Friday, September 16, 2011

Wet basement? Why your eave trough and down spouts could be the problem!

Most people take for granted there eave trough exist on their house until it falls off or something goes wrong with it.
I have showed up at client’s houses that have water problems in their basements and want a price on re-waterproofing the whole foundation of the house. This is an expensive endeavour; it requires a machine to dig around the whole house, removing all flower beds and decks/porches. Then you remove the existing waterproofing and install new waterproofing. You also check the weeping tile to make sure that is working properly.
Before I give a homeowner a quote on a project of this scale there are a few things that I want to do first. I have to establish where in the basement the water has shown itself, I then go outside and do a circle check of the perimeter of the house. There are a lot of things that can cause a basement to leak that are not the water proofing’s fault. 
-If you do not have negative grade away from the house, water will run to the foundation and not away from it.

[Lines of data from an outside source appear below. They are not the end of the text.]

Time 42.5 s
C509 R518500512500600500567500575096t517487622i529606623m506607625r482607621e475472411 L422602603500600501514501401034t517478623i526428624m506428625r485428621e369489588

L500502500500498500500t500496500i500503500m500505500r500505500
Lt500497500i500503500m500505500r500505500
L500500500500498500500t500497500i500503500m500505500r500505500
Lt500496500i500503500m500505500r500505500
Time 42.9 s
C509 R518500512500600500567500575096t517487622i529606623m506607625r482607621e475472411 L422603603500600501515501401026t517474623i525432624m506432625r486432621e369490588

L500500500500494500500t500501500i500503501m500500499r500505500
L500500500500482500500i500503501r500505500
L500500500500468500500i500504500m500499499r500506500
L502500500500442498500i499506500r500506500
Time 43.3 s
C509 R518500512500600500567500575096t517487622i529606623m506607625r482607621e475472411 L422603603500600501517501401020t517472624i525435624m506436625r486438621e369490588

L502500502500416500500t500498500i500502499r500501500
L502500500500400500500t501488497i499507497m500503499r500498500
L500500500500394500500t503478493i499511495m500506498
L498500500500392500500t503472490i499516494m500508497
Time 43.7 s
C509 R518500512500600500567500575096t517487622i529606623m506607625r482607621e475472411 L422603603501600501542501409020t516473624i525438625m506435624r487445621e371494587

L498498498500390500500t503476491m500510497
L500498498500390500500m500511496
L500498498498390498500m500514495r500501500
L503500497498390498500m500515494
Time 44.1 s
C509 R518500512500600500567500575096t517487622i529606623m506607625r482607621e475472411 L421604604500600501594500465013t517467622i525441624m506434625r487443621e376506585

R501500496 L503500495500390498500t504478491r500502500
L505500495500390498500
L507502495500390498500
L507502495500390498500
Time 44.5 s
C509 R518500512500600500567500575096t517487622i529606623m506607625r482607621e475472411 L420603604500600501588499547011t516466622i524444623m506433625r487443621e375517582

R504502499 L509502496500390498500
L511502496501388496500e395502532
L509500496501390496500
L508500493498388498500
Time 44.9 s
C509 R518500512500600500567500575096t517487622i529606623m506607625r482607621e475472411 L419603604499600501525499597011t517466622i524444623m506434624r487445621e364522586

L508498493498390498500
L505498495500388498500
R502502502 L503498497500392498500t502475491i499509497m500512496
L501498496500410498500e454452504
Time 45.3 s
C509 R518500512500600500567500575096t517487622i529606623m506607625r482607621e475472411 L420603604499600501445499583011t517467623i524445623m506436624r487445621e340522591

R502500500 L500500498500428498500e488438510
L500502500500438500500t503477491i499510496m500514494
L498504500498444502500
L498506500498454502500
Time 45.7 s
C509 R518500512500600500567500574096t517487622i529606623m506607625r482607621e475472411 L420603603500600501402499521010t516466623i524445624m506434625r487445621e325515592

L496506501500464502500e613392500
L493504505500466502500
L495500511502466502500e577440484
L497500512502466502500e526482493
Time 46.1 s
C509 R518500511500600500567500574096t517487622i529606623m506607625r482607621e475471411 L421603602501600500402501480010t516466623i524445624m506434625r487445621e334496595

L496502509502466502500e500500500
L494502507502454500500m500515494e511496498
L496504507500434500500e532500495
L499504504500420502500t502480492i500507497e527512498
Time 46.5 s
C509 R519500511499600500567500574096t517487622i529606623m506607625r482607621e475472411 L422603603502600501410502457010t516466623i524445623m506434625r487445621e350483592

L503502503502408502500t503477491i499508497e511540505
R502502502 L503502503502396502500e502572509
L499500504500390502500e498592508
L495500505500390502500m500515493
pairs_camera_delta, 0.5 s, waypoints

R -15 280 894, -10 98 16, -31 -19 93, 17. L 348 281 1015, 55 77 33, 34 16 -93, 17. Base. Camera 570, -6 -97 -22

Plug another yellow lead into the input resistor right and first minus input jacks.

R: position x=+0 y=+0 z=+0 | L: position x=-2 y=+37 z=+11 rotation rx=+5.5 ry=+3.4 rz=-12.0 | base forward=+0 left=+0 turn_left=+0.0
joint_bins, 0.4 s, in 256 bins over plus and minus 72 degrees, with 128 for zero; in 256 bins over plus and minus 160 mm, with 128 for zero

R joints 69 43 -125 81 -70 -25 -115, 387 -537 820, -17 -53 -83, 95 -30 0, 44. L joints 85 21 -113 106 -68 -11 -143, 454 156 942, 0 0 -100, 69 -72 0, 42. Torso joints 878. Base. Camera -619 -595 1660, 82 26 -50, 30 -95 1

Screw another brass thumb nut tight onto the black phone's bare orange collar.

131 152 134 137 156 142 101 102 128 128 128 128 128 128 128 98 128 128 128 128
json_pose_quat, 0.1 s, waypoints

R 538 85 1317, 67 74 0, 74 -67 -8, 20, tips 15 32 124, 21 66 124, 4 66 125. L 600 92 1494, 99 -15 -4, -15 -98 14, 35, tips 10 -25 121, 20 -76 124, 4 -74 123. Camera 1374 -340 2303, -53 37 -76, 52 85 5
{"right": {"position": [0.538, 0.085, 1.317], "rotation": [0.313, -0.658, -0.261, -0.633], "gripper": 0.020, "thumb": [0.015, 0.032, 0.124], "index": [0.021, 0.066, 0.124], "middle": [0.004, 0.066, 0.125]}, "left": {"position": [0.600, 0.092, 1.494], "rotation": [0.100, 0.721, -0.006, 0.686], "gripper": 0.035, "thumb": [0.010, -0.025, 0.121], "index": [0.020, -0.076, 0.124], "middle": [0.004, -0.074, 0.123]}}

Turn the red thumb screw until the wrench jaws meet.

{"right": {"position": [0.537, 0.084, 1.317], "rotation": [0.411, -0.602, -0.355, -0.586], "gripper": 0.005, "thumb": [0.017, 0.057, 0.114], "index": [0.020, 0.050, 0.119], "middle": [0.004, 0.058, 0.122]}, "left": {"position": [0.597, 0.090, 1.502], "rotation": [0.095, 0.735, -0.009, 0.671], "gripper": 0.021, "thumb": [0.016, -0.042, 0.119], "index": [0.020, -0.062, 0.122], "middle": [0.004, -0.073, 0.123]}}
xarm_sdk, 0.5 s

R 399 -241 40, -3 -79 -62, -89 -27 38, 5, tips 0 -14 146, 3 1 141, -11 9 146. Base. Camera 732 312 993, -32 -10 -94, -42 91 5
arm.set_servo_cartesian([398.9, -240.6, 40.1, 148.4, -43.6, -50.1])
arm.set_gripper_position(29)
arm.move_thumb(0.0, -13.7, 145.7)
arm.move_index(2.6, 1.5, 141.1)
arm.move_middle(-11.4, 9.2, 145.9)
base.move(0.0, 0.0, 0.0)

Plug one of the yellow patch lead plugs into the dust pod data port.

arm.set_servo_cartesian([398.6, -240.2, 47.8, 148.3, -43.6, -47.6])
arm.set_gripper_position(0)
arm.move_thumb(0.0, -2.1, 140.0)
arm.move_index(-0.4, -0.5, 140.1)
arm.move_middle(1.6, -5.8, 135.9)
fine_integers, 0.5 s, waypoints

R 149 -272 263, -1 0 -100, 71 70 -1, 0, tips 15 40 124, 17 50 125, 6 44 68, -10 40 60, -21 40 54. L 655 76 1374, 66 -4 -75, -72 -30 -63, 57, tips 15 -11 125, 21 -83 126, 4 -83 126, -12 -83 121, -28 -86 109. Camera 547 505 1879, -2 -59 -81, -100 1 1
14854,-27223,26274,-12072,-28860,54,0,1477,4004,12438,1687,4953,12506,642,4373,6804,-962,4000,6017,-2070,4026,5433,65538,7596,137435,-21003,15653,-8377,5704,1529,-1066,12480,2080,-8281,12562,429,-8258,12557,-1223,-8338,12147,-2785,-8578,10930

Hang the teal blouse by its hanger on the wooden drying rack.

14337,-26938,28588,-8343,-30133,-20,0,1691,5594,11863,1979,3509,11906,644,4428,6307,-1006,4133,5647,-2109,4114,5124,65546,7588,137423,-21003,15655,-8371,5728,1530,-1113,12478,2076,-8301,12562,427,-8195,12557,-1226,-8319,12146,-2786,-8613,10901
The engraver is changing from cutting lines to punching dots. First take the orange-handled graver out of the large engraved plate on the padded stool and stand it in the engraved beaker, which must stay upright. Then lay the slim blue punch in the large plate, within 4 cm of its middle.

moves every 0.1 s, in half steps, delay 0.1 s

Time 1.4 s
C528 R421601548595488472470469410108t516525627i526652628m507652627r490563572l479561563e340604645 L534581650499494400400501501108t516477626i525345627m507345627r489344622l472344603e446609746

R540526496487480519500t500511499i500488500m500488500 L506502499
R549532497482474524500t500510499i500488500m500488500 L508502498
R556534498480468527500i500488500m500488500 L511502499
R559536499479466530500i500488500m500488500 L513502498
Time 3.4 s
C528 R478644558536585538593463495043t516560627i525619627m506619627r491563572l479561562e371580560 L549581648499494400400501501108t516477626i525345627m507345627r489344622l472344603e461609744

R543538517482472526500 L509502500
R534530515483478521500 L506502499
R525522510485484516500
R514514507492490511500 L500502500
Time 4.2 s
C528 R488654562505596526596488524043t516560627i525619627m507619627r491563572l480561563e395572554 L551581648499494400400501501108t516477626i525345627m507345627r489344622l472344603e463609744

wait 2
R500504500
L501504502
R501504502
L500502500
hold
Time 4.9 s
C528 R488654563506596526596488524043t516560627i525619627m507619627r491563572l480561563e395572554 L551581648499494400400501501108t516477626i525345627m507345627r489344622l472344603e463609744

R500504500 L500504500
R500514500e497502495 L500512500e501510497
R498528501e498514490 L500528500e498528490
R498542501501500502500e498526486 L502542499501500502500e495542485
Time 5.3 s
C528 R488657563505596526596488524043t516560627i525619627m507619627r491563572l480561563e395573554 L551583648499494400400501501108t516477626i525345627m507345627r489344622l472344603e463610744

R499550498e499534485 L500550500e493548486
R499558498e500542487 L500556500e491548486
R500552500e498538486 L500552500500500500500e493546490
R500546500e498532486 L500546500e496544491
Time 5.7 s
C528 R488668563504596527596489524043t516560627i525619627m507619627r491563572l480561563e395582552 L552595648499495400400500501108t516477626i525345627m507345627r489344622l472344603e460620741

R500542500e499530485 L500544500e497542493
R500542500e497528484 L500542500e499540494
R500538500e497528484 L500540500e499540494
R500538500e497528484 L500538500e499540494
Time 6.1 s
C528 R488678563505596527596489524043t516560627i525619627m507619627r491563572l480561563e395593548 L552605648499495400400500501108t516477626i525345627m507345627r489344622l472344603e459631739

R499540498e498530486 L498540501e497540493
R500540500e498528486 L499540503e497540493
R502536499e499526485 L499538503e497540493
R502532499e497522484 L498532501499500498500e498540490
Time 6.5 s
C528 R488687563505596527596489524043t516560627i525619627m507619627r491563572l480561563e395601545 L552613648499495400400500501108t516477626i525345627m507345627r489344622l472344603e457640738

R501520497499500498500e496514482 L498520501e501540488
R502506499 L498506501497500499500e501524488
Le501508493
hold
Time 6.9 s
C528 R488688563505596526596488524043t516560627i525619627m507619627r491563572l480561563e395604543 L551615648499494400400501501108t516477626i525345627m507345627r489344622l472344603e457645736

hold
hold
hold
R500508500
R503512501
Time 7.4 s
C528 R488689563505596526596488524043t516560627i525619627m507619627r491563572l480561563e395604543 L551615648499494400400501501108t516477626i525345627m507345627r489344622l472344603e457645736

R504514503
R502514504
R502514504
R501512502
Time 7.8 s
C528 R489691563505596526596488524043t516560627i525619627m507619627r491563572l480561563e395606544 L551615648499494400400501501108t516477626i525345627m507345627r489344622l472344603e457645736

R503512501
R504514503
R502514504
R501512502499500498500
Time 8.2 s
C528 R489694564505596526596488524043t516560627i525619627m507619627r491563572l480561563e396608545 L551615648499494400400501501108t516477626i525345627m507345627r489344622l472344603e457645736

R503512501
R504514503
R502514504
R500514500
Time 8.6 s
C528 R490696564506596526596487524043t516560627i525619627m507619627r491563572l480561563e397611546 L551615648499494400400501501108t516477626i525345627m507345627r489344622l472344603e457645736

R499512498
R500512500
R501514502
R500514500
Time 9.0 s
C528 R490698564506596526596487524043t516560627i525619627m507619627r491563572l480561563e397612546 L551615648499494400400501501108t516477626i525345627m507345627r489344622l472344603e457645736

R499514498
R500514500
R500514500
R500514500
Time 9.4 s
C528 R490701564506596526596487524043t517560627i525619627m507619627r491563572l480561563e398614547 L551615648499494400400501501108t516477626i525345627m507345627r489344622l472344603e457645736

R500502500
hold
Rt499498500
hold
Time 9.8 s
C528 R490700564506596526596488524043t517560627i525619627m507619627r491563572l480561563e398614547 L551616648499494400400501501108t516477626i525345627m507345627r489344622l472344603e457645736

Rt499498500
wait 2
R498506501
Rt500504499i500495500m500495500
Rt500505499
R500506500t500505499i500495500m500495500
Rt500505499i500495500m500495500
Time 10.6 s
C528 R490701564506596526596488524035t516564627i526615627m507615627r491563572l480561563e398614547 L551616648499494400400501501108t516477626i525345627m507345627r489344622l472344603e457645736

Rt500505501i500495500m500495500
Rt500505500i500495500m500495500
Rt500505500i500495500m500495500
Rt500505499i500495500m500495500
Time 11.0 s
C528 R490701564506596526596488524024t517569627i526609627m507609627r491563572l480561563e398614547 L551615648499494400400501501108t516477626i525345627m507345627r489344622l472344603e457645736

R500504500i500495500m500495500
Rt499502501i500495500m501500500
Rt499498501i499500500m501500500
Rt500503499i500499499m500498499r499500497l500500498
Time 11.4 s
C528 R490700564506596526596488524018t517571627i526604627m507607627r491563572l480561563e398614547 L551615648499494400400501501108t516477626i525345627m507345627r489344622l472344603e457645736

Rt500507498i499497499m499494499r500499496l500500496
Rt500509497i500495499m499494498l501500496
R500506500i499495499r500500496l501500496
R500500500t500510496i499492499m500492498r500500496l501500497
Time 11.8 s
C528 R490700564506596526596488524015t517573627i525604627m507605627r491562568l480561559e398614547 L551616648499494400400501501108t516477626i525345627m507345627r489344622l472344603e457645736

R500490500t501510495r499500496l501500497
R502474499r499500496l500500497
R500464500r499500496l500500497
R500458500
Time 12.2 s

-Window wells are not properly connected to the weeper system at the house footings. Or weeping pipe is blocked in window well, allowing water to pool in well.

-Damage to the foundation wall from impact (trees, vehicle, lawnmower and animals) creating cracks and tears in the waterproofing.

-Backfill was not sand, stone or other fill that would allow water to seep down to the weeping tile, allowing the water to pool on the surface and back up against house.

-Sump pump in basement is not properly working, as in does not pump, or the level the pump is set at is above foundation floor.

-Sump pump line is not far enough away from house and is creating a cycling affect, where water pumped from under the house is deposited directly to the outside of the house.

If all these things are not happening then there are two other things that I check. The first is if the eave troughs are blocked on the roof, filled with leaves or other debris. Also if there is a proper slope on the eave trough so the water will run to the down spouts. If any of these things are happening then the eave trough will not properly be able to drain and the water will fill the trough until it spills over. All that water will spill down next to the foundation soaking the wall and creating pressure on the waterproofing and foundation.
The second thing that I check is if the eave trough gutters are clean and draining to the downspouts. Then the downspout and the exhaust are inspected. This is one of the big keys to keeping a basement dry. Where your downspout travels down a vertical face on your house and meets 90 degree turn at the bottom, this water coming of the roof gathers speed as it falls down the pipe until it impacts the 90 degree elbow at the bottom. If that elbow is broken or damaged, or not properly secured then you have a fire hose affect on the side of your house. Whenever water comes of the roof you are soaking the side of the foundation, saturating the ground around the house creating hydrostatic pressure, allowing water to invade the basement. If the elbow is ok then you check the distance of the run off pipe. A lot of runoff pipes are only 3 or 4 feet long, this does some good if you live in a fairly dry location. But if you are having water problems extending your run off pipes as far away from the house as possible is an easy first step.
On many a house after extending the run off pipes 20 feet away from the house (installing them underground until the end of the pipe) the homeowners reported no more water problems.
What most people do not understand is that waterproofing on your house foundation is just that “waterproofing”.  It is not designed to stop all water, but slow water down enough so that the weeper system and sump pump in and around your house can relieve hydrostatic pressure before it becomes too great for the waterproofing to withstand.
So with proper eave trough and run off pipes you can remove a lot of water that your sump pump and waterproofing would have to handle.
So remember, when you have water problems, digging up around the house is not the first option to fix the problem but the last.
If you require help with your water problems, feel free to give us a call (705) 466-3202 or email me at

Rob Abbott
Operations Manager
Village Builders Inc.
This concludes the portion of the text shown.